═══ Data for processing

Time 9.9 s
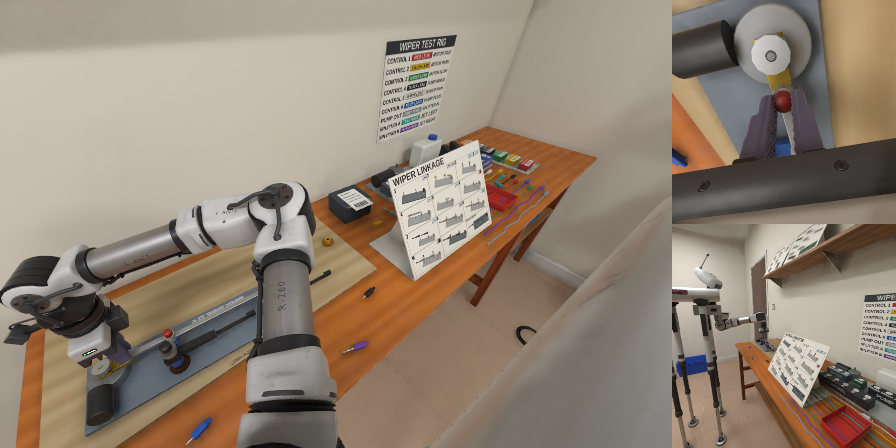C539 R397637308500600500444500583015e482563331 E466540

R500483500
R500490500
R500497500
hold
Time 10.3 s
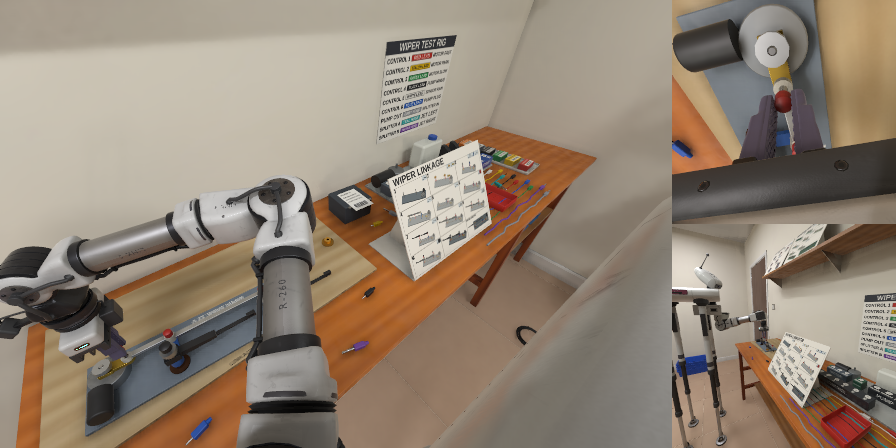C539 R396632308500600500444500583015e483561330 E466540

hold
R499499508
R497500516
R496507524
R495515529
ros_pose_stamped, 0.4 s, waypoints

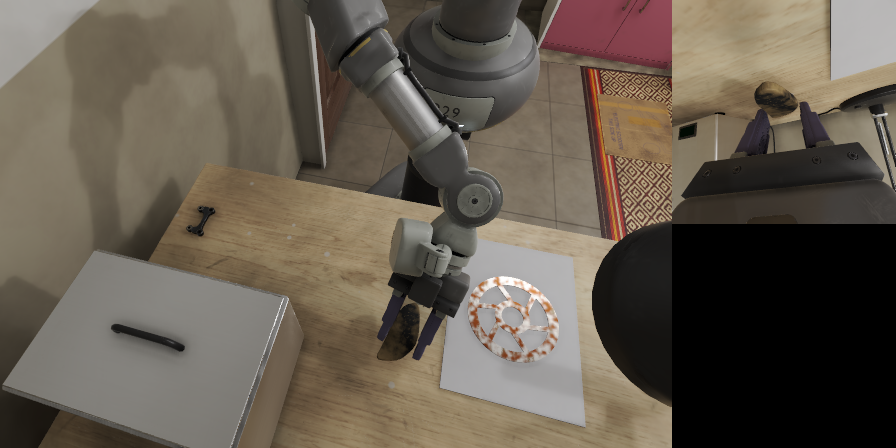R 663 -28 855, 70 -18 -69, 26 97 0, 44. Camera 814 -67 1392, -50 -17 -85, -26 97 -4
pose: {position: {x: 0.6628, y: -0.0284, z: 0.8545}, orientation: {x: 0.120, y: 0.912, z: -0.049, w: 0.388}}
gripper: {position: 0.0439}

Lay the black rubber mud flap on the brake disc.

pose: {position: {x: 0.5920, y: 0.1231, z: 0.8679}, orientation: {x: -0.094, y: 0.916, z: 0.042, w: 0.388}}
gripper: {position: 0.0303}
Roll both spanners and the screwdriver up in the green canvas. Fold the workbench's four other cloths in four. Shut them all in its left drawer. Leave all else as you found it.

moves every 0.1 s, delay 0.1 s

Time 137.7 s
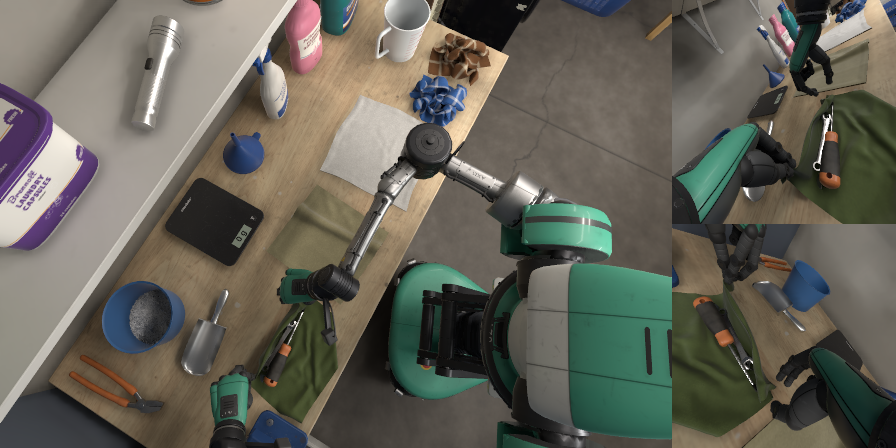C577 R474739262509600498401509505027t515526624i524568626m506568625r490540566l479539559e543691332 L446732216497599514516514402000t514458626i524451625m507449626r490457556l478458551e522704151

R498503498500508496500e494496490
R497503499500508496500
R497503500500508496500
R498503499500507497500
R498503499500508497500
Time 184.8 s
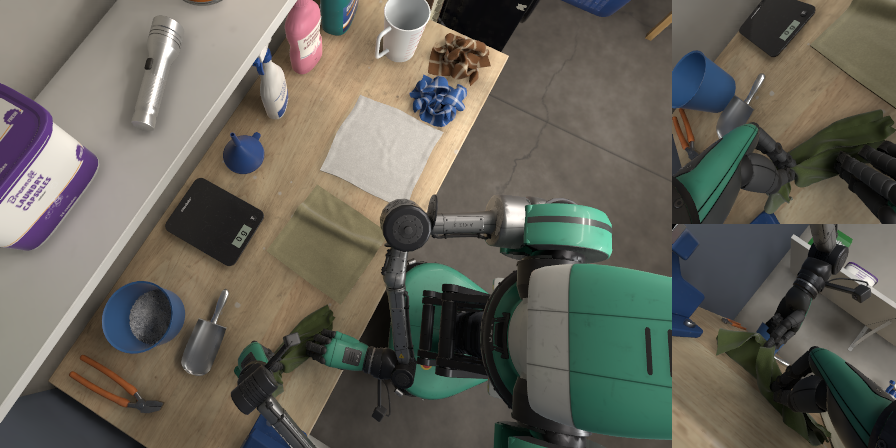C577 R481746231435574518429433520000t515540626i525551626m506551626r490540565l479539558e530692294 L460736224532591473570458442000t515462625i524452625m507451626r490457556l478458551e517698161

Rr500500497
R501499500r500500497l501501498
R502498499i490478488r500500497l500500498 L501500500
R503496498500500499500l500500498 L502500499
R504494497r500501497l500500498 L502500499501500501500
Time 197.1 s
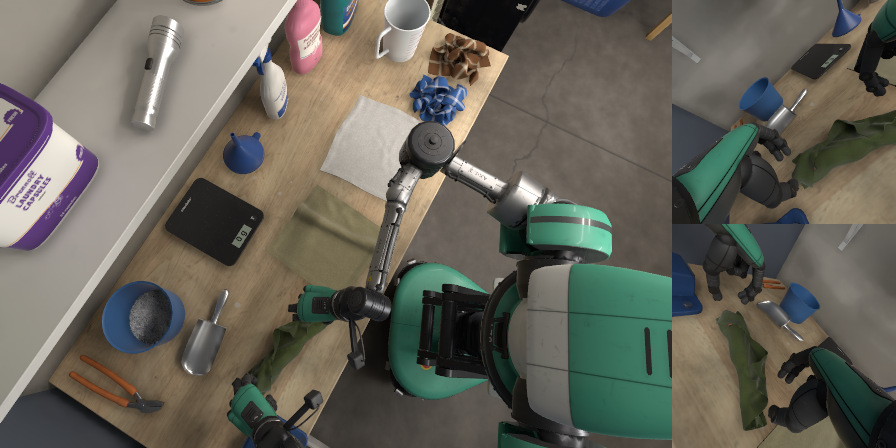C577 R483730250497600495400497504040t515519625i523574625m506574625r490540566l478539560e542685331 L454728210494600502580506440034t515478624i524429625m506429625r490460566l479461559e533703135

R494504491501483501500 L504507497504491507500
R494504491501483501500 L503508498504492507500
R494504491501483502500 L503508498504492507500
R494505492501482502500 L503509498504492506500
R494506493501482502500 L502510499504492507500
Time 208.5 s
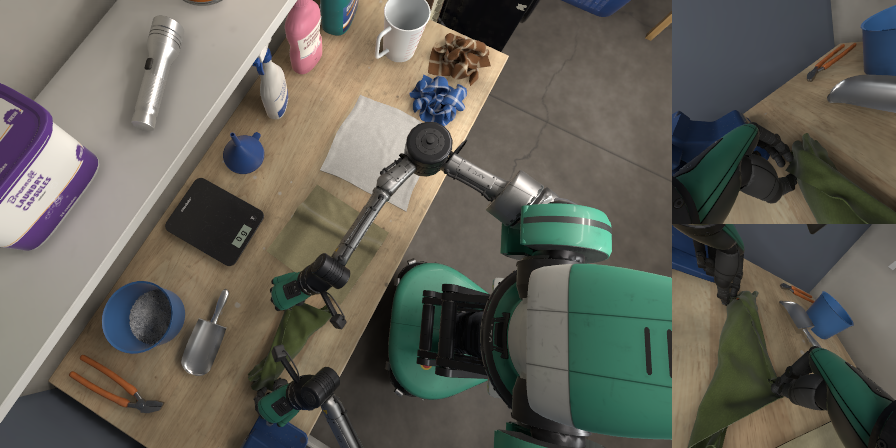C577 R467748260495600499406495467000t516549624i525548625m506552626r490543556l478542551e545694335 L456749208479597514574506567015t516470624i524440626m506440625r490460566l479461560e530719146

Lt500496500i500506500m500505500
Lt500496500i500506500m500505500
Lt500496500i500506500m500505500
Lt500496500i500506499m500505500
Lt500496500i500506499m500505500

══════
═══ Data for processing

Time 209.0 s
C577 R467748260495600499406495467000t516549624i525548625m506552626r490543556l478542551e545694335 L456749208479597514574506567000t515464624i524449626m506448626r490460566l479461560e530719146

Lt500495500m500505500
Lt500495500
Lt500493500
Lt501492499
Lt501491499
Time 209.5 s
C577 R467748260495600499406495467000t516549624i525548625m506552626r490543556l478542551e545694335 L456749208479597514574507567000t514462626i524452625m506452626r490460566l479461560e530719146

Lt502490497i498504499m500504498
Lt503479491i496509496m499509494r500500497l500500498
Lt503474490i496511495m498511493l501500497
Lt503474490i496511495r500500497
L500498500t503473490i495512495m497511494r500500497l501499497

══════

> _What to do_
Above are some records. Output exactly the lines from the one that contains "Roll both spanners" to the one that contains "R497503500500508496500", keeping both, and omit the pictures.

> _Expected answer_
Roll both spanners and the screwdriver up in the green canvas. Fold the workbench's four other cloths in four. Shut them all in its left drawer. Leave all else as you found it.

moves every 0.1 s, delay 0.1 s

Time 137.7 s
C577 R474739262509600498401509505027t515526624i524568626m506568625r490540566l479539559e543691332 L446732216497599514516514402000t514458626i524451625m507449626r490457556l478458551e522704151

R498503498500508496500e494496490
R497503499500508496500
R497503500500508496500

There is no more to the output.